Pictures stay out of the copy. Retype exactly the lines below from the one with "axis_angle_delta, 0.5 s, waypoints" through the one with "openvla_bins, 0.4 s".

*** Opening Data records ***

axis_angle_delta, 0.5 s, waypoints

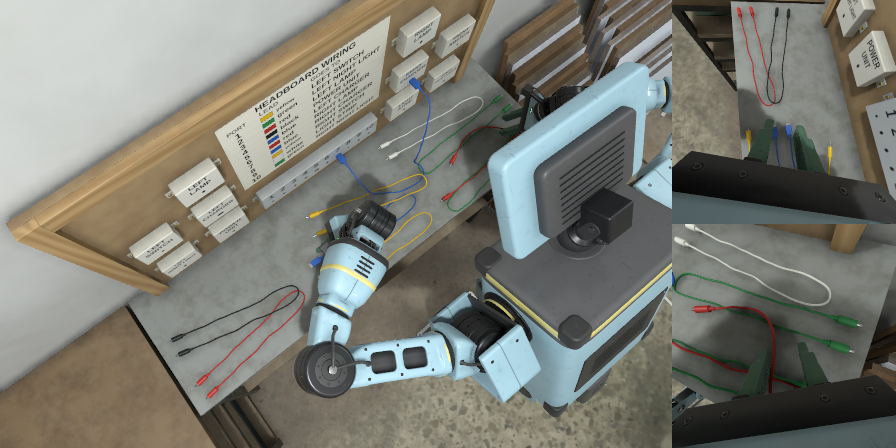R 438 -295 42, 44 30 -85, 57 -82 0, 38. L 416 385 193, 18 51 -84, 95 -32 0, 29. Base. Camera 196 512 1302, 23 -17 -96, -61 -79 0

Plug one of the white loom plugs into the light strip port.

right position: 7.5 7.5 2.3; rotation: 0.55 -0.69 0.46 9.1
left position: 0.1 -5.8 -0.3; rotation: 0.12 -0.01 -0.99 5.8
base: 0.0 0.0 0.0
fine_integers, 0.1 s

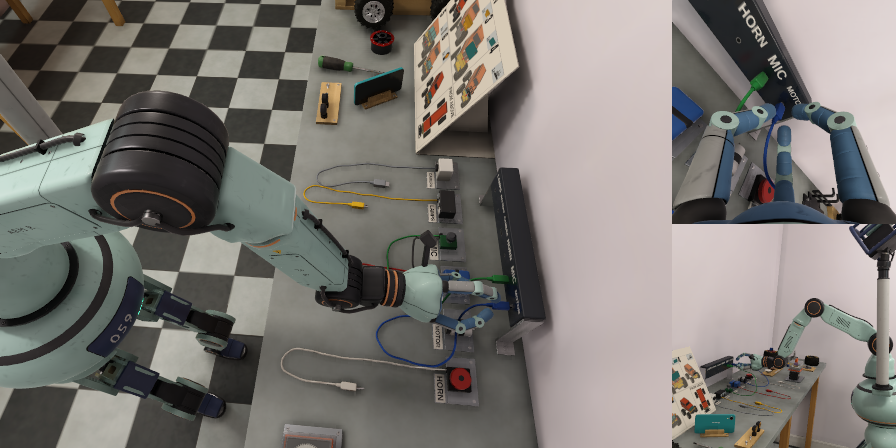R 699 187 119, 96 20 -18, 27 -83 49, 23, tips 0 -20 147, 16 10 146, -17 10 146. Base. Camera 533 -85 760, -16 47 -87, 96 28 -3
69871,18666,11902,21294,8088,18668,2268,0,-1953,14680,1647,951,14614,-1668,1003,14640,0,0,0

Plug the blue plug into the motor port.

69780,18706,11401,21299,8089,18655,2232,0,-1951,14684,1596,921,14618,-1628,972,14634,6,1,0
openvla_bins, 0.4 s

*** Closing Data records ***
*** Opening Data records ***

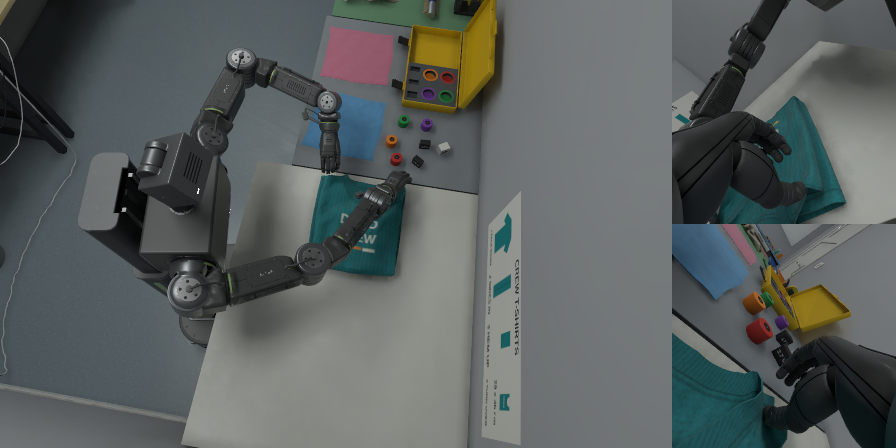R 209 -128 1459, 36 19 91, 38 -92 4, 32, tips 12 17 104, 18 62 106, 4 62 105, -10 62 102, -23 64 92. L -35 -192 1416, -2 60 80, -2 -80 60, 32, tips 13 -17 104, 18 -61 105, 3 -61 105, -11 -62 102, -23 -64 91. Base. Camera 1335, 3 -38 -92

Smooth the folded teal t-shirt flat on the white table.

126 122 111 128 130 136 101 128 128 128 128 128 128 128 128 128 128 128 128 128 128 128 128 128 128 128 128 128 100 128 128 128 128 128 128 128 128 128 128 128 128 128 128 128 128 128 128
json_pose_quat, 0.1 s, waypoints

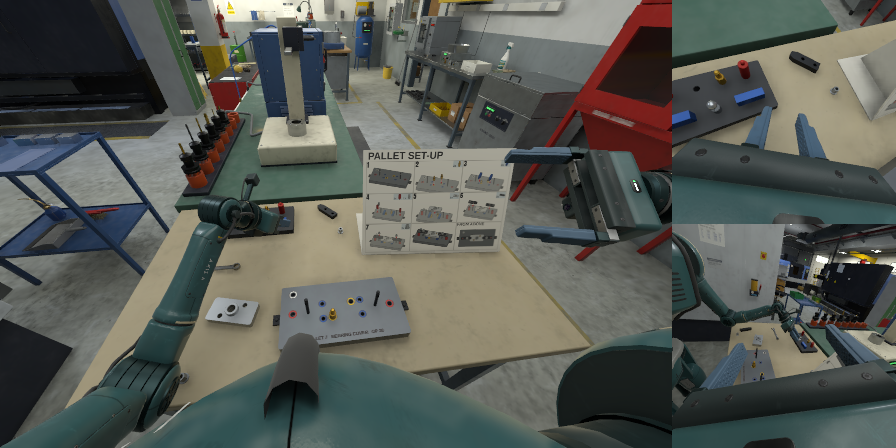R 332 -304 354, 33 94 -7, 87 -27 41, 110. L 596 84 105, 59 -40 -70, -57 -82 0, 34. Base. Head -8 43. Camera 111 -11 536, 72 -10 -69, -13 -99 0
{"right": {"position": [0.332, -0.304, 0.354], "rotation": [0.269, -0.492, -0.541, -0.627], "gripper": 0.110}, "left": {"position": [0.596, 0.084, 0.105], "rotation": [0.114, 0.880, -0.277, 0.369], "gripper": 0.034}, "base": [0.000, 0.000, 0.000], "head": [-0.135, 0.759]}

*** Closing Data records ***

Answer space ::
axis_angle_delta, 0.5 s, waypoints

R 438 -295 42, 44 30 -85, 57 -82 0, 38. L 416 385 193, 18 51 -84, 95 -32 0, 29. Base. Camera 196 512 1302, 23 -17 -96, -61 -79 0

Plug one of the white loom plugs into the light strip port.

right position: 7.5 7.5 2.3; rotation: 0.55 -0.69 0.46 9.1
left position: 0.1 -5.8 -0.3; rotation: 0.12 -0.01 -0.99 5.8
base: 0.0 0.0 0.0
fine_integers, 0.1 s

R 699 187 119, 96 20 -18, 27 -83 49, 23, tips 0 -20 147, 16 10 146, -17 10 146. Base. Camera 533 -85 760, -16 47 -87, 96 28 -3
69871,18666,11902,21294,8088,18668,2268,0,-1953,14680,1647,951,14614,-1668,1003,14640,0,0,0

Plug the blue plug into the motor port.

69780,18706,11401,21299,8089,18655,2232,0,-1951,14684,1596,921,14618,-1628,972,14634,6,1,0
openvla_bins, 0.4 s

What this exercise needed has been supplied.